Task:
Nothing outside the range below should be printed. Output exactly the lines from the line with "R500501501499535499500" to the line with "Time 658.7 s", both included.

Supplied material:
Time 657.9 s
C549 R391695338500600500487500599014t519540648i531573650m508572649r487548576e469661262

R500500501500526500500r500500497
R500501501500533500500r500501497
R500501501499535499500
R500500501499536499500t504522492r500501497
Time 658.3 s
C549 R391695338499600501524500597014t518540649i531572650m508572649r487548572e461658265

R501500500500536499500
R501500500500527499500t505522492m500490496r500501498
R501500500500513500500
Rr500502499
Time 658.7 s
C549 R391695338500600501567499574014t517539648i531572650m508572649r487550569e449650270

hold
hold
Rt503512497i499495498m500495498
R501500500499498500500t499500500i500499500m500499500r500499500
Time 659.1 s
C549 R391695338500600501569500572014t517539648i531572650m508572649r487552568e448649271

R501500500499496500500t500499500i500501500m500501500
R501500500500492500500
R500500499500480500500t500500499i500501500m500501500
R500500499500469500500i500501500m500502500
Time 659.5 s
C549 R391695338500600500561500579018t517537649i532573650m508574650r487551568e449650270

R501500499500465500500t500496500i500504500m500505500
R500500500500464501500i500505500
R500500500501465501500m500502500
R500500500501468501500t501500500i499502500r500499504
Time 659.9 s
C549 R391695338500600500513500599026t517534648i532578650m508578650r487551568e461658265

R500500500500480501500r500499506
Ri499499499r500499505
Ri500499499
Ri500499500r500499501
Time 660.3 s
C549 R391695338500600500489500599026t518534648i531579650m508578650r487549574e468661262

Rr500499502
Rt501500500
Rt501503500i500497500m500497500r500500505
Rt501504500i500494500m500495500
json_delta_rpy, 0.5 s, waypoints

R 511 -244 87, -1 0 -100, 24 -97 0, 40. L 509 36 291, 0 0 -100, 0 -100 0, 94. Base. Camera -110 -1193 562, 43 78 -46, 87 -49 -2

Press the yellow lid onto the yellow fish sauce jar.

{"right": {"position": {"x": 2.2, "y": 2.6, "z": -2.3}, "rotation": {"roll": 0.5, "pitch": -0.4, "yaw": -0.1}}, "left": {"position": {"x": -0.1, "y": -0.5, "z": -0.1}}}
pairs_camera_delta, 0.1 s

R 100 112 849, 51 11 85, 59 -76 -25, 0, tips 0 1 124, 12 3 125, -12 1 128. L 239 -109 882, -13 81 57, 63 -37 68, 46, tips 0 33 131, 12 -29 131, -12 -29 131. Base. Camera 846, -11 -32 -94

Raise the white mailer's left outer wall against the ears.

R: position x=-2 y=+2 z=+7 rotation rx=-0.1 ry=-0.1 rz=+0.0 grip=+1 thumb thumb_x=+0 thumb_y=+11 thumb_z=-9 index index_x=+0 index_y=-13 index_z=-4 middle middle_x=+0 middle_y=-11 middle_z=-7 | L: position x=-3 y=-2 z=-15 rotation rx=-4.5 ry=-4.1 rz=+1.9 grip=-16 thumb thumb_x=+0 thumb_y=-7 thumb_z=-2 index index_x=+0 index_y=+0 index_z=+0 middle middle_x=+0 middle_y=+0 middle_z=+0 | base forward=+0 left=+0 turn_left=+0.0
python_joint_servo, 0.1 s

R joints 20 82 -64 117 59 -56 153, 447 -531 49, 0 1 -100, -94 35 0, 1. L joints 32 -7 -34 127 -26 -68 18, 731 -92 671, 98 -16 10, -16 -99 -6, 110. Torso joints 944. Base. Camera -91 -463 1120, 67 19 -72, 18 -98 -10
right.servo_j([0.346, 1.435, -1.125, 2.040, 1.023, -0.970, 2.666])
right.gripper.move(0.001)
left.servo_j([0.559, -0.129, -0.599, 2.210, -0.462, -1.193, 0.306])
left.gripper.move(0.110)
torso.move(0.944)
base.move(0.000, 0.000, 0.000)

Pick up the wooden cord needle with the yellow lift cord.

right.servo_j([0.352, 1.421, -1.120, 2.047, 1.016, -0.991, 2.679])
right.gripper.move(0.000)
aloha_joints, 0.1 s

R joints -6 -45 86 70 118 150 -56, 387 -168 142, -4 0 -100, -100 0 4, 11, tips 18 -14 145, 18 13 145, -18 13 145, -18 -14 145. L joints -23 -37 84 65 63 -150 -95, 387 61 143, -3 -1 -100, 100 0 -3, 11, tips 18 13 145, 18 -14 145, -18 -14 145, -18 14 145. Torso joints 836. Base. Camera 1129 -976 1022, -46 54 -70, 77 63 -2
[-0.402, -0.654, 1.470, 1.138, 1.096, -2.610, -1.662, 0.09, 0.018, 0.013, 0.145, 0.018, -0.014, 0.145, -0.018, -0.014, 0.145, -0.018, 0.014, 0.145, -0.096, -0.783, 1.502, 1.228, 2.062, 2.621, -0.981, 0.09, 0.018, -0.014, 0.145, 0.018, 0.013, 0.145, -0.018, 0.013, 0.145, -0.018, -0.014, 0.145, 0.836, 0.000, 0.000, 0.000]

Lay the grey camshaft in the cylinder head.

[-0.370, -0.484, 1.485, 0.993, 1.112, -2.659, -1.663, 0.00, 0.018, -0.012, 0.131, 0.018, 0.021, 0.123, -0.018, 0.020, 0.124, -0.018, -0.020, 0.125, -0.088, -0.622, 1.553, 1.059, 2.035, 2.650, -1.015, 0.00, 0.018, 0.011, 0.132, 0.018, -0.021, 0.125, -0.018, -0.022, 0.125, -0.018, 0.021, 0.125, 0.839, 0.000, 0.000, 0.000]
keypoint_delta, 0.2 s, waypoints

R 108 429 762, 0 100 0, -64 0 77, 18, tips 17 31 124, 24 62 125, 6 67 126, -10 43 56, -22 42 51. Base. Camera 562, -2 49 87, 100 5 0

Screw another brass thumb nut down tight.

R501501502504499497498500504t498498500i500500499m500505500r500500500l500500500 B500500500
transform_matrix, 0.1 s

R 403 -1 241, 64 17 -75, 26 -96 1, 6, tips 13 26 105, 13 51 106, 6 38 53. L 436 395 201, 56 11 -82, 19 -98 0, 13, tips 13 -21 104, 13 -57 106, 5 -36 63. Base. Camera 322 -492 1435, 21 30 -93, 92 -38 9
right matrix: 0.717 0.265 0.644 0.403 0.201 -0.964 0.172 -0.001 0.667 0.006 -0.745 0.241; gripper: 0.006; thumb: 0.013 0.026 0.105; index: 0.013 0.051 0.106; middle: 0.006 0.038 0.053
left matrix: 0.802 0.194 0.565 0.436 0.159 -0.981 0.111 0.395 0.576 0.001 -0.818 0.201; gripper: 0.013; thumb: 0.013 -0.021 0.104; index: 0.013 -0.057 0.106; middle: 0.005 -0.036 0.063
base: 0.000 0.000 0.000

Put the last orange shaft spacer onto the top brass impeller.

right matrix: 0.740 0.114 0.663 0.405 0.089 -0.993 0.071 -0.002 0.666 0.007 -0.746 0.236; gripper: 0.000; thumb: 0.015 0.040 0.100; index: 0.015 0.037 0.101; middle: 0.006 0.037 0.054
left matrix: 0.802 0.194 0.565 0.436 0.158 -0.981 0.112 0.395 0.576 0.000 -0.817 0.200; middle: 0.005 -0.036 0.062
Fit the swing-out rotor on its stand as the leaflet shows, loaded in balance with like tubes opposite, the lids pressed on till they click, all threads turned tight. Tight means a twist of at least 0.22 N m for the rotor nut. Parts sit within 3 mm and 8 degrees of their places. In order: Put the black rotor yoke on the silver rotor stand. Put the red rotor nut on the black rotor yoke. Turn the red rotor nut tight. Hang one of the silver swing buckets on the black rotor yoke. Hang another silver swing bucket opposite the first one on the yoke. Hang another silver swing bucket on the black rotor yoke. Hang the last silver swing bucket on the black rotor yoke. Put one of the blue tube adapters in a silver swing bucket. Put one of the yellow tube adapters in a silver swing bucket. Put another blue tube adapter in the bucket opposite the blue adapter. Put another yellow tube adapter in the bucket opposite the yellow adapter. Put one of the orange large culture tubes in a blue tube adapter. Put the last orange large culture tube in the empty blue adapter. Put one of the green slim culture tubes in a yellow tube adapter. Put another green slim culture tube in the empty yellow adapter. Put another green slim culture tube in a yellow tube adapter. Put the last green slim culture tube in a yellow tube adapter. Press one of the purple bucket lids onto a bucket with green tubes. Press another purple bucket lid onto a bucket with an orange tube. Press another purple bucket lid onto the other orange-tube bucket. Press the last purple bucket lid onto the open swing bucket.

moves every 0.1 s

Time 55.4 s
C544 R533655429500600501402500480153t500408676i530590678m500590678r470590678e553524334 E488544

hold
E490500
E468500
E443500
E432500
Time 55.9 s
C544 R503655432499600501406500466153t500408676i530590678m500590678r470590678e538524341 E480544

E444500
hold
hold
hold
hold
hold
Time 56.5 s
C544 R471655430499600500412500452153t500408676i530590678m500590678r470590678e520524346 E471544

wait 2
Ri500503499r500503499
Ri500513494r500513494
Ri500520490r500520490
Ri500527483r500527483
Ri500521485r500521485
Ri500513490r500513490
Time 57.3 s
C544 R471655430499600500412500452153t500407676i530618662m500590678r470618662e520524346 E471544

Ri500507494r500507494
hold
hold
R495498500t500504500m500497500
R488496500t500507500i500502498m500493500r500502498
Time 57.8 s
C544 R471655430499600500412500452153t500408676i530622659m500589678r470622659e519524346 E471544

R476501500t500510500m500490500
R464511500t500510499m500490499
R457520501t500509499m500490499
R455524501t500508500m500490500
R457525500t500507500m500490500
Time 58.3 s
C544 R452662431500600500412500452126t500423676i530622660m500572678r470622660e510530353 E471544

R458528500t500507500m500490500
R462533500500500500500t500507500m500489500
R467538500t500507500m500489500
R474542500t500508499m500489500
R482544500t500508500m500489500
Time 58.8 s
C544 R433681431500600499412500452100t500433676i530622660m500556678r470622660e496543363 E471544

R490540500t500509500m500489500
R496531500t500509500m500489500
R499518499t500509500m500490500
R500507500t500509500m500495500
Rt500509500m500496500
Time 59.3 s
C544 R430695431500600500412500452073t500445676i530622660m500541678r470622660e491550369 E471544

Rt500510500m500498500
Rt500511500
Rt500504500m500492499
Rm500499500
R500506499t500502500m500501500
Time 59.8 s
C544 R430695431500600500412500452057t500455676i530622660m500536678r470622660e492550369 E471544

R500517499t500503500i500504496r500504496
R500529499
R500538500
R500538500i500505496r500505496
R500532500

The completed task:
R500501501499535499500
R500500501499536499500t504522492r500501497
Time 658.3 s
C549 R391695338499600501524500597014t518540649i531572650m508572649r487548572e461658265

R501500500500536499500
R501500500500527499500t505522492m500490496r500501498
R501500500500513500500
Rr500502499
Time 658.7 s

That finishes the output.